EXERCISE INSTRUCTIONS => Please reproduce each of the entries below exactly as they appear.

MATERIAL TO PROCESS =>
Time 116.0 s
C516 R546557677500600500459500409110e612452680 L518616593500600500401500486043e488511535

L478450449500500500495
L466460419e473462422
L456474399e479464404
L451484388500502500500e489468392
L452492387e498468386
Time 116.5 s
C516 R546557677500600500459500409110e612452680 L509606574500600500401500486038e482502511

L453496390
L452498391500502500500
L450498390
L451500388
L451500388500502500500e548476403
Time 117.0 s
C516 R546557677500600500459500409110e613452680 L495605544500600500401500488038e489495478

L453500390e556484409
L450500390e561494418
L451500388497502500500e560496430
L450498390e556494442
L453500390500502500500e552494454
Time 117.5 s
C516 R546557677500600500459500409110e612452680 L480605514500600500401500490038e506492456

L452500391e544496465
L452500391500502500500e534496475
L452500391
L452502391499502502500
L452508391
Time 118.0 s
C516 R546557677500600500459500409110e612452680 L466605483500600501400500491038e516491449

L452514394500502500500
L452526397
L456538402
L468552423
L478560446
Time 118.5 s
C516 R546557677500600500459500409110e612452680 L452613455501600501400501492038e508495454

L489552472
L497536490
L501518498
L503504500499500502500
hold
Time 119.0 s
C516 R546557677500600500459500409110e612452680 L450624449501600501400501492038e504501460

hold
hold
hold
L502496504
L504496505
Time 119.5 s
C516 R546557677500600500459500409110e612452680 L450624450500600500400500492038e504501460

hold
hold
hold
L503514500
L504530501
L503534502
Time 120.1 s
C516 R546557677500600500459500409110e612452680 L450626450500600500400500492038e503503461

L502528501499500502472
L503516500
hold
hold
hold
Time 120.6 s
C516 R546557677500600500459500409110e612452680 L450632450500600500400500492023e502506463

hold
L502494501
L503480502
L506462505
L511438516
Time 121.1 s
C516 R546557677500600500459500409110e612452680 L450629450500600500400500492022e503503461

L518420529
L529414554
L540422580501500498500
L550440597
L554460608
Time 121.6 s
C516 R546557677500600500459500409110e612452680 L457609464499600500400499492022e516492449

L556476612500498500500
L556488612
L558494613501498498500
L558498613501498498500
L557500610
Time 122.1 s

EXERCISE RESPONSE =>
Time 116.0 s
C516 R546557677500600500459500409110e612452680 L518616593500600500401500486043e488511535

L478450449500500500495
L466460419e473462422
L456474399e479464404
L451484388500502500500e489468392
L452492387e498468386
Time 116.5 s
C516 R546557677500600500459500409110e612452680 L509606574500600500401500486038e482502511

L453496390
L452498391500502500500
L450498390
L451500388
L451500388500502500500e548476403
Time 117.0 s
C516 R546557677500600500459500409110e613452680 L495605544500600500401500488038e489495478

L453500390e556484409
L450500390e561494418
L451500388497502500500e560496430
L450498390e556494442
L453500390500502500500e552494454
Time 117.5 s
C516 R546557677500600500459500409110e612452680 L480605514500600500401500490038e506492456

L452500391e544496465
L452500391500502500500e534496475
L452500391
L452502391499502502500
L452508391
Time 118.0 s
C516 R546557677500600500459500409110e612452680 L466605483500600501400500491038e516491449

L452514394500502500500
L452526397
L456538402
L468552423
L478560446
Time 118.5 s
C516 R546557677500600500459500409110e612452680 L452613455501600501400501492038e508495454

L489552472
L497536490
L501518498
L503504500499500502500
hold
Time 119.0 s
C516 R546557677500600500459500409110e612452680 L450624449501600501400501492038e504501460

hold
hold
hold
L502496504
L504496505
Time 119.5 s
C516 R546557677500600500459500409110e612452680 L450624450500600500400500492038e504501460

hold
hold
hold
L503514500
L504530501
L503534502
Time 120.1 s
C516 R546557677500600500459500409110e612452680 L450626450500600500400500492038e503503461

L502528501499500502472
L503516500
hold
hold
hold
Time 120.6 s
C516 R546557677500600500459500409110e612452680 L450632450500600500400500492023e502506463

hold
L502494501
L503480502
L506462505
L511438516
Time 121.1 s
C516 R546557677500600500459500409110e612452680 L450629450500600500400500492022e503503461

L518420529
L529414554
L540422580501500498500
L550440597
L554460608
Time 121.6 s
C516 R546557677500600500459500409110e612452680 L457609464499600500400499492022e516492449

L556476612500498500500
L556488612
L558494613501498498500
L558498613501498498500
L557500610
Time 122.1 s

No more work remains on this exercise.